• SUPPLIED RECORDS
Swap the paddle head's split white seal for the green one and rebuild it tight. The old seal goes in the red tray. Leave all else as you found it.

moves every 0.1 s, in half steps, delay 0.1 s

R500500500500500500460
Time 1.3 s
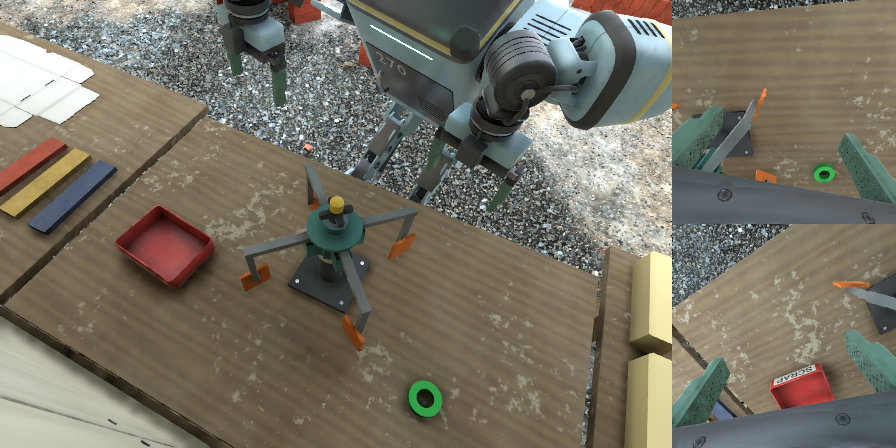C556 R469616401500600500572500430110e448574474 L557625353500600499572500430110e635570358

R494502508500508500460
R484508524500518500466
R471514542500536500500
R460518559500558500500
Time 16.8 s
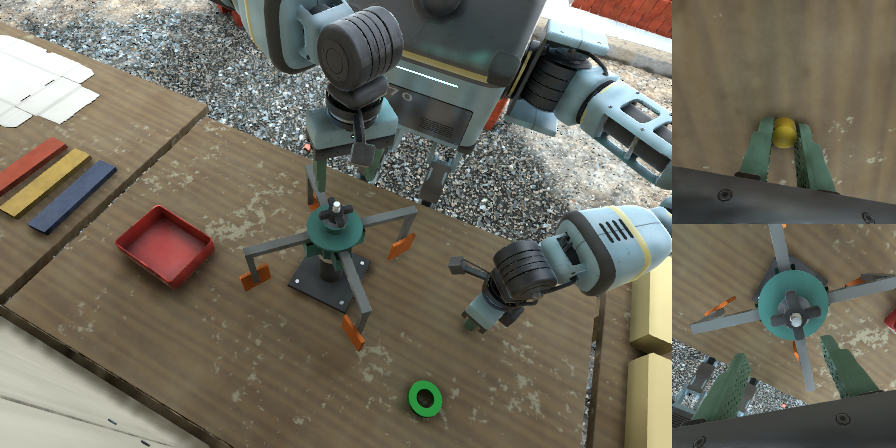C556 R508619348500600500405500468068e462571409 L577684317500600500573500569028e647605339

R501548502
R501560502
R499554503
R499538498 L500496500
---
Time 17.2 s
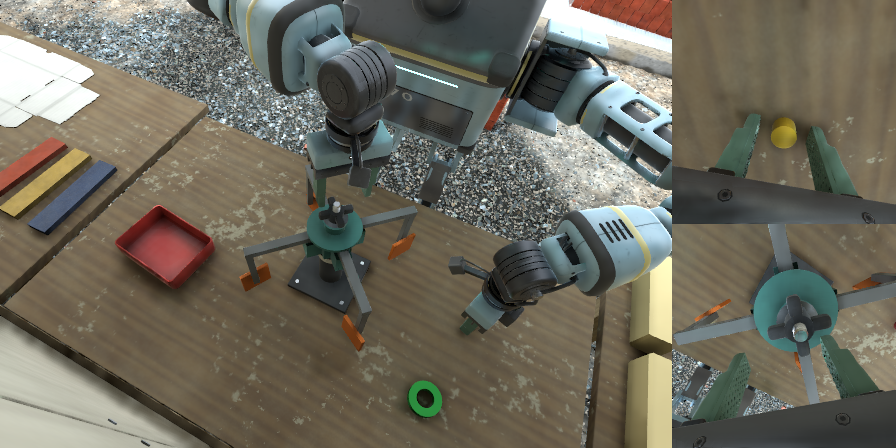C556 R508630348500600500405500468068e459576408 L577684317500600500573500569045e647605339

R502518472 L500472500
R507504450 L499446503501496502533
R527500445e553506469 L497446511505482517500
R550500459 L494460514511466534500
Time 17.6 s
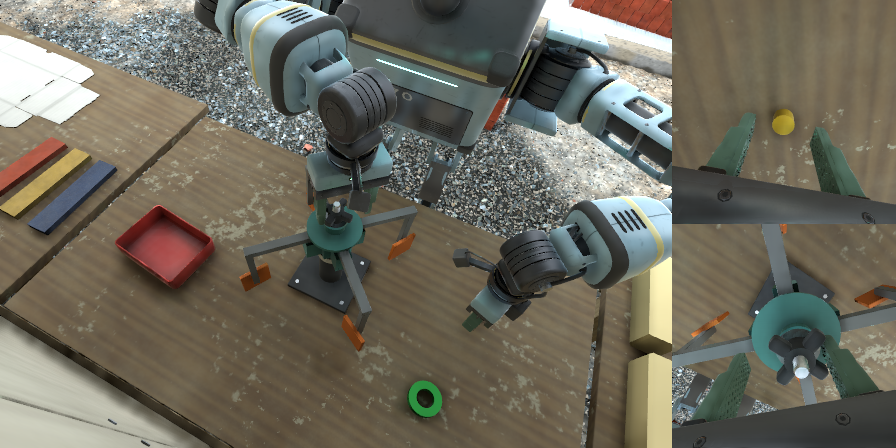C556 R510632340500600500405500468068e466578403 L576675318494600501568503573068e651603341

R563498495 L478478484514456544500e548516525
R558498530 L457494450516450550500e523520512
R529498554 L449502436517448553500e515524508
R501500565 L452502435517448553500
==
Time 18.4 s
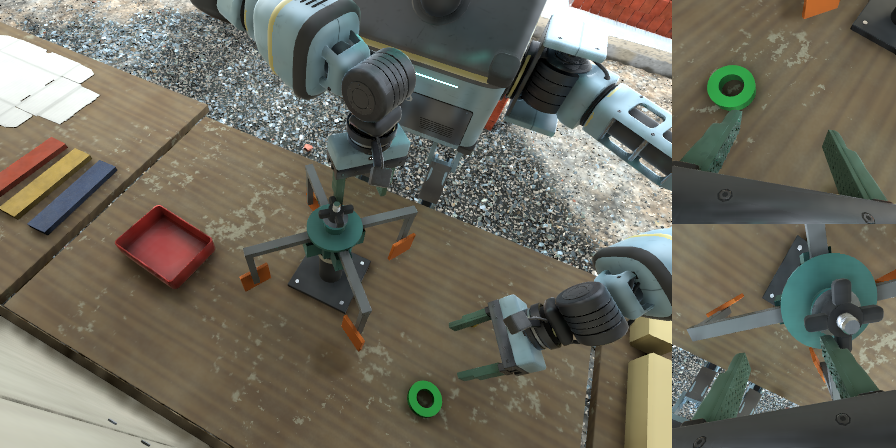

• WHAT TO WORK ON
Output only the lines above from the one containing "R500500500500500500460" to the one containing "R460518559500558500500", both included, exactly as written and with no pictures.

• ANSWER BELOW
R500500500500500500460
Time 1.3 s
C556 R469616401500600500572500430110e448574474 L557625353500600499572500430110e635570358

R494502508500508500460
R484508524500518500466
R471514542500536500500
R460518559500558500500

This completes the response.